The accompanying sample code includes functionality to easily experiment with some of the options above (click settings icon on the window top-right).
More scenarios
In this blog post we focused on conversation and question answering scenarios that combine ChatGPT from Azure OpenAI with Azure Cognitive Search as a knowledge base and retrieval system. There are other ways in which Azure OpenAI Service and Cognitive Search can be combined to improve existing scenarios or enable new ones. Examples include using natural language for query formulation, powering catalog browsing experiences, and using Azure OpenAI at indexing time to enrich data. We plan on continuing to publish guidance and examples to illustrate how to accomplish many of these.

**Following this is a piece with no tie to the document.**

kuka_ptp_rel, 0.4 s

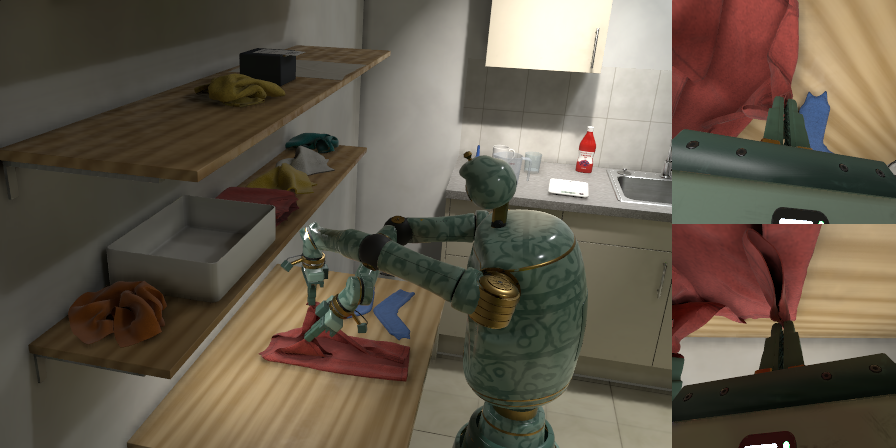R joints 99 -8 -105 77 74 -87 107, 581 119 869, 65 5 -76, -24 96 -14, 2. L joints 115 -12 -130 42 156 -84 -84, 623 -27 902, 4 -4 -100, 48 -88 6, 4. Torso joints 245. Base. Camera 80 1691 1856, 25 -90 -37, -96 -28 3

Try this out today, on your own data or ours
We posted a few examples, including the complete UX shown in this blog post, in this GitHub repo. We plan on continuously expanding that repo with a focus on covering more scenarios.
You can clone this repo and either use the included sample data or adapt it to use your own. We encourage you to take an iterative approach. Data preparation will take a few tries. Start by uploading what you have and try out the experience.
We’re excited about the prospect of improved and brand-new scenarios powered by the availability of large language models combined with information retrieval technology. We look forward to seeing what you will build with Azure OpenAI and Azure Cognitive Search.